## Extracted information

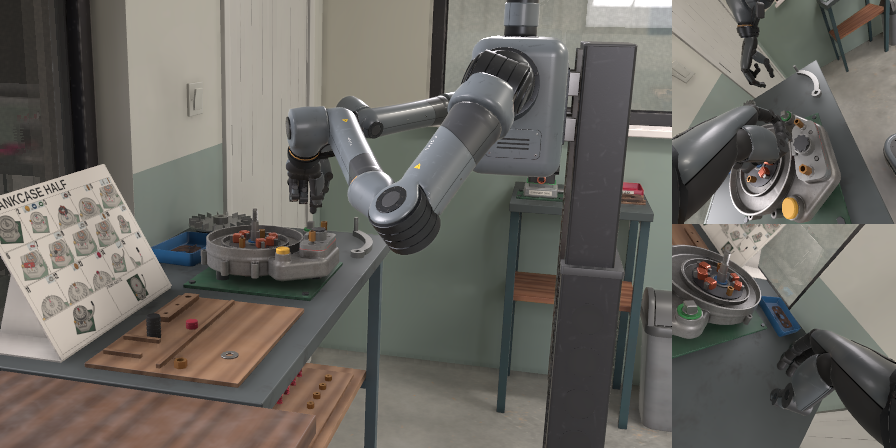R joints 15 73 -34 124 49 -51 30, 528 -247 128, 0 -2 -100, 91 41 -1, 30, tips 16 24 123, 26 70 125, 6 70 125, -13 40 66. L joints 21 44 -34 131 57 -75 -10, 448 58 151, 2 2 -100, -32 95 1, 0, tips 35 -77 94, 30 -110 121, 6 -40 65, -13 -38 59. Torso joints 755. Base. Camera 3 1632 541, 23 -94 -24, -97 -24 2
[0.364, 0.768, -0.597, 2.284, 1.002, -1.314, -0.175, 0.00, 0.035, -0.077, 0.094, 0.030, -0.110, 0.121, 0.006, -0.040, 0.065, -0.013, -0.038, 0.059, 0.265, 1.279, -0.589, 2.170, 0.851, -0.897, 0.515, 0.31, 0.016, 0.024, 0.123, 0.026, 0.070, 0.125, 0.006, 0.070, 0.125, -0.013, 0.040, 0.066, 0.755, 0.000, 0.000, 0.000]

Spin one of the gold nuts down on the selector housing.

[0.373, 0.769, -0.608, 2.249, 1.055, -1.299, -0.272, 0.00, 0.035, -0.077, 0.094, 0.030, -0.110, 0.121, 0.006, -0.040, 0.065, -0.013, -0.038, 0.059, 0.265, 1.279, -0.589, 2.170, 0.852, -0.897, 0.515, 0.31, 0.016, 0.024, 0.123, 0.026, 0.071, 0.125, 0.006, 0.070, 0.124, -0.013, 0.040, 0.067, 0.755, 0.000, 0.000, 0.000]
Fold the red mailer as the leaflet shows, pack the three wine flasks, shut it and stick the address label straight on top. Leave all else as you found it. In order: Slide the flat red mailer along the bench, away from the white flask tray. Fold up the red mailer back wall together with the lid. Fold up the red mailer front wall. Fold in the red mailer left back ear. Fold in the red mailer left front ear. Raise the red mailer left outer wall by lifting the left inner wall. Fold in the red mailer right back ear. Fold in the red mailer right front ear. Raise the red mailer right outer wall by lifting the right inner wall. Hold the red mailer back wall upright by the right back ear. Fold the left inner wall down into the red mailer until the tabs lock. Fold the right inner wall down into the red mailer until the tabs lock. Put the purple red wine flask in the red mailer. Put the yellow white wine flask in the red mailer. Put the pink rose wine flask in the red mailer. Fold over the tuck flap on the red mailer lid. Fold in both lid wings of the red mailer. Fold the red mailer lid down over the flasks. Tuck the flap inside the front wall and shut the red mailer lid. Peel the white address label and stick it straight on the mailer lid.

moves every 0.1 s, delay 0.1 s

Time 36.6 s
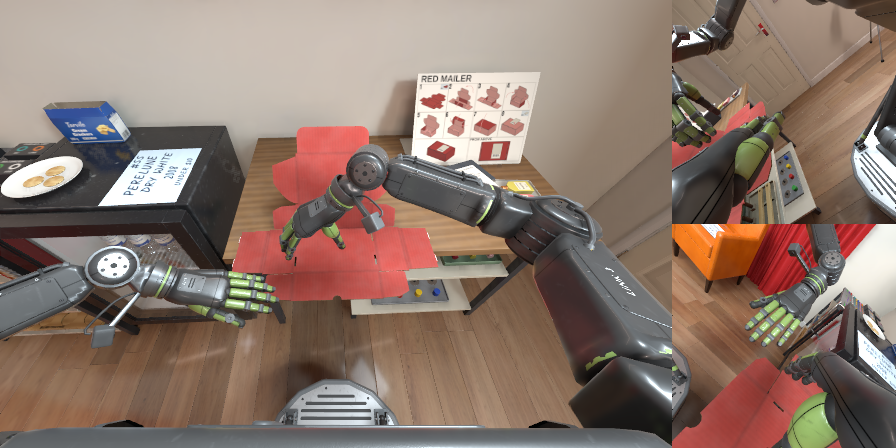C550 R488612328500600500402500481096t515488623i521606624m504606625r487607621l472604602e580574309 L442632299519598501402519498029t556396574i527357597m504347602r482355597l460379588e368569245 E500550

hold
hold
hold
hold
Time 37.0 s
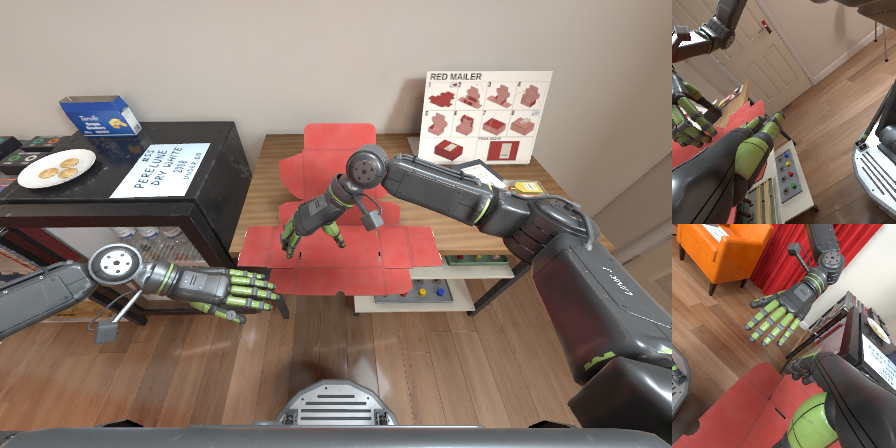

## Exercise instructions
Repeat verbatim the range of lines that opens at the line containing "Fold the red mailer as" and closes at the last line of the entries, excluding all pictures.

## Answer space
Fold the red mailer as the leaflet shows, pack the three wine flasks, shut it and stick the address label straight on top. Leave all else as you found it. In order: Slide the flat red mailer along the bench, away from the white flask tray. Fold up the red mailer back wall together with the lid. Fold up the red mailer front wall. Fold in the red mailer left back ear. Fold in the red mailer left front ear. Raise the red mailer left outer wall by lifting the left inner wall. Fold in the red mailer right back ear. Fold in the red mailer right front ear. Raise the red mailer right outer wall by lifting the right inner wall. Hold the red mailer back wall upright by the right back ear. Fold the left inner wall down into the red mailer until the tabs lock. Fold the right inner wall down into the red mailer until the tabs lock. Put the purple red wine flask in the red mailer. Put the yellow white wine flask in the red mailer. Put the pink rose wine flask in the red mailer. Fold over the tuck flap on the red mailer lid. Fold in both lid wings of the red mailer. Fold the red mailer lid down over the flasks. Tuck the flap inside the front wall and shut the red mailer lid. Peel the white address label and stick it straight on the mailer lid.

moves every 0.1 s, delay 0.1 s

Time 36.6 s
C550 R488612328500600500402500481096t515488623i521606624m504606625r487607621l472604602e580574309 L442632299519598501402519498029t556396574i527357597m504347602r482355597l460379588e368569245 E500550

hold
hold
hold
hold
Time 37.0 s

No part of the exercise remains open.